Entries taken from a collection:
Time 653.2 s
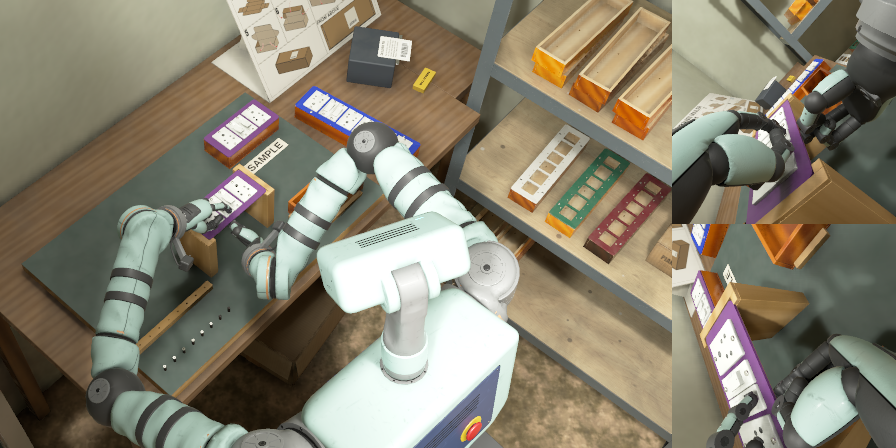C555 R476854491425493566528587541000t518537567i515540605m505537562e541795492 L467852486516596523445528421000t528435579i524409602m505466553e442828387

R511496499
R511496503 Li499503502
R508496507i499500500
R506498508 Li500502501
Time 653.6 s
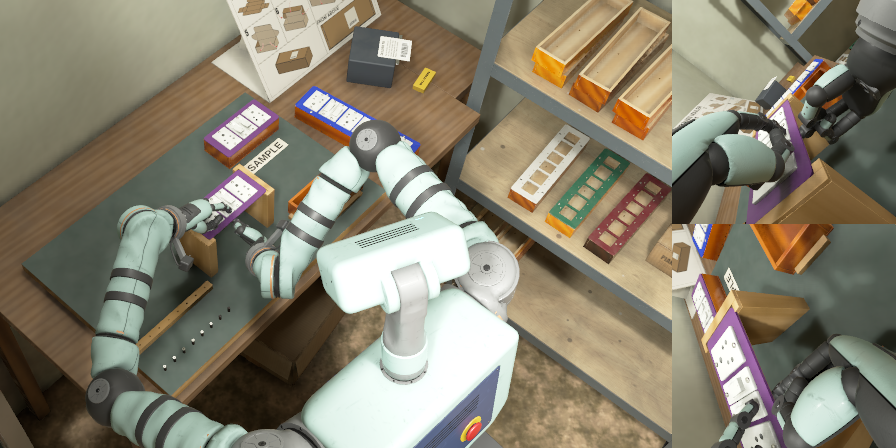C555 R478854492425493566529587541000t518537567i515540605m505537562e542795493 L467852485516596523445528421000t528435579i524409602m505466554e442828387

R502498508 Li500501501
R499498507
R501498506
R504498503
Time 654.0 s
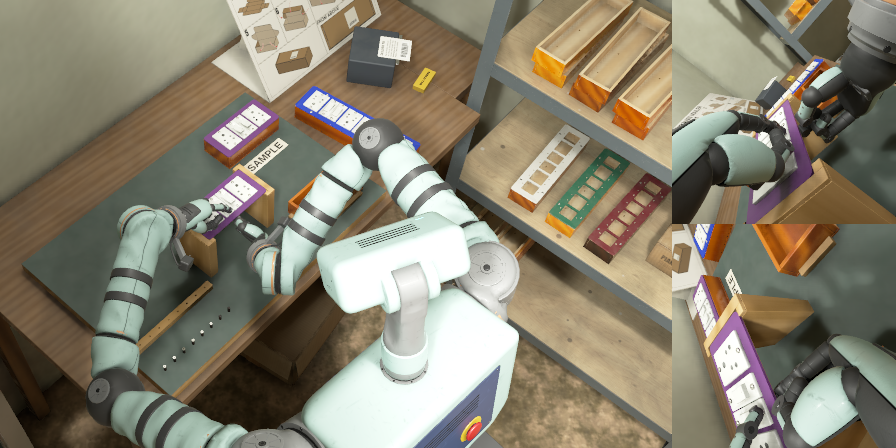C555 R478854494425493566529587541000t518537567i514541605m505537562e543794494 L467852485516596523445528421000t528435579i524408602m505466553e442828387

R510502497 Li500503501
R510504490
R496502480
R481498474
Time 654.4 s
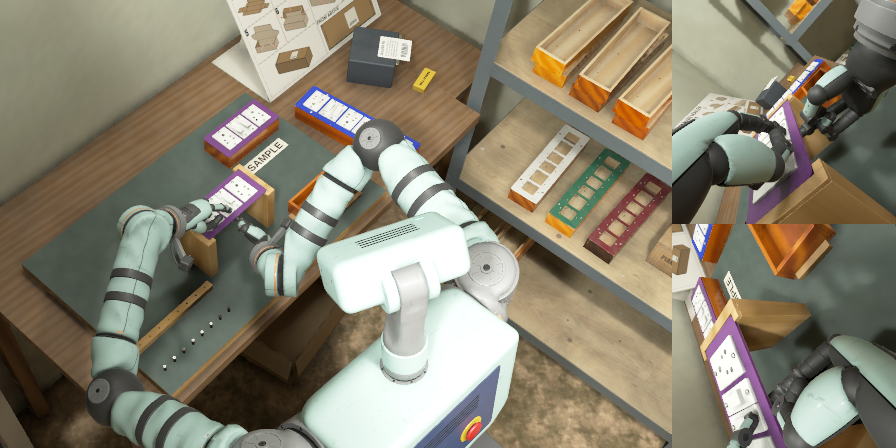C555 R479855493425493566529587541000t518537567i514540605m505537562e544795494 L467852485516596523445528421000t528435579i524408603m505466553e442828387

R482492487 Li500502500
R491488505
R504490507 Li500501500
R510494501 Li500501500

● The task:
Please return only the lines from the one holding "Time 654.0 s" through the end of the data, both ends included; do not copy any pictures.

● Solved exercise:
Time 654.0 s
C555 R478854494425493566529587541000t518537567i514541605m505537562e543794494 L467852485516596523445528421000t528435579i524408602m505466553e442828387

R510502497 Li500503501
R510504490
R496502480
R481498474
Time 654.4 s
C555 R479855493425493566529587541000t518537567i514540605m505537562e544795494 L467852485516596523445528421000t528435579i524408603m505466553e442828387

R482492487 Li500502500
R491488505
R504490507 Li500501500
R510494501 Li500501500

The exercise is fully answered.